WHEREAS, the Company issued to the Registered Holder that certain Common
Stock Purchase Warrant, dated January 20, 2004 (the "Warrant") represented by
Certificate no. W-CST-#1, whereby the Registered Holder is entitled to purchase,
subject to the terms and conditions set forth therein, an aggregate of up to One
Hundred Thousand (100,000) shares of common stock, par value $0.01 per share
(the "Common Stock"), of the Company at a purchase price of $4.40 per share
(subject to adjustment as set forth therein), payable as provided therein.
Capitalized terms used but not otherwise defined herein have the meanings
assigned to them in the Warrant; and
WHEREAS, the Company and the Registered Holder desire to amend certain
provisions of the Warrant;
NOW, THEREFORE, in consideration of the mutual agreements herein contained
and other good and valuable consideration, the sufficiency and receipt of which
are hereby acknowledged, the parties hereto hereby agree as follows:
Section 1. Piggy-Back Registration Rights. Section 5 of the Warrant is
hereby amended and restated in it entirety, as stated below:
If the Company files any registration statement with the Securities and
Exchange Commission registering for sale any Common Stock of any other
shareholders of the Company, then the Company agrees that so long as the Common
Stock issuable upon exercise of the Warrant ("Issuable Common Stock") is not
eligible for sale pursuant to Rule 144(k) of the General Rules and Regulations
promulgated under the Securities Act of 1933, as amended ("Rule 144(k)"), the
Company shall include the Issuable Common Stock in such registration statement
on a pro rata basis with the other shareholders selling Common Stock in such
registration statement. In addition, the Company agrees to take all action
reasonably requested by the Registered Holder to permit the transfer of Issuable
Common Stock pursuant to Rule 144(k) at such time as Rule 144(k) becomes
available to the Registered Holder for this purpose.

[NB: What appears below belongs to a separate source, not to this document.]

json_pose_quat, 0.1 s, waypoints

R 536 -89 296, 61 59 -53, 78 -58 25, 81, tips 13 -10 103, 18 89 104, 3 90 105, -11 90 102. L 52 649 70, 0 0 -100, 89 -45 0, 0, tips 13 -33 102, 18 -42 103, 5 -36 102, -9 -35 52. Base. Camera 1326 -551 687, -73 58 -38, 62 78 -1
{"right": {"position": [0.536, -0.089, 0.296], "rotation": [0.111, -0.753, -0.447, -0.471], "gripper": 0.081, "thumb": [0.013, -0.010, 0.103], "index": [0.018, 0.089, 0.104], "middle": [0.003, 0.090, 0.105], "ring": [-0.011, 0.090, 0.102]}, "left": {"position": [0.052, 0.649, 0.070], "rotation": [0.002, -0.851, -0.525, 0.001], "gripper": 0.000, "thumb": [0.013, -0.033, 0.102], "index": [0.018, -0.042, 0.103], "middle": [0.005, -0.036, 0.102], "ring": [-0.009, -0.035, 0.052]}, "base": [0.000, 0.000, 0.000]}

Section 2. Amendment and Waiver. Except as otherwise provided herein, the
provisions of the Amendment may be amended and the Company may take any action
herein prohibited, or omit to perform any act herein required to be performed by
it, only if the Company has obtained the written consent of the Registered
Holder.
Section 3. Governing Law. All issues and questions concerning the
construction, validity, enforcement and interpretation of this Amendment shall
be governed by, and construed in accordance with, the laws of the State of
Delaware, without giving effect to any choice of law or conflict of law
provision or rule (whether of the State of Delaware or any other jurisdiction)
that would cause the application of the domestic substantive laws of any
jurisdiction other than the State of Delaware.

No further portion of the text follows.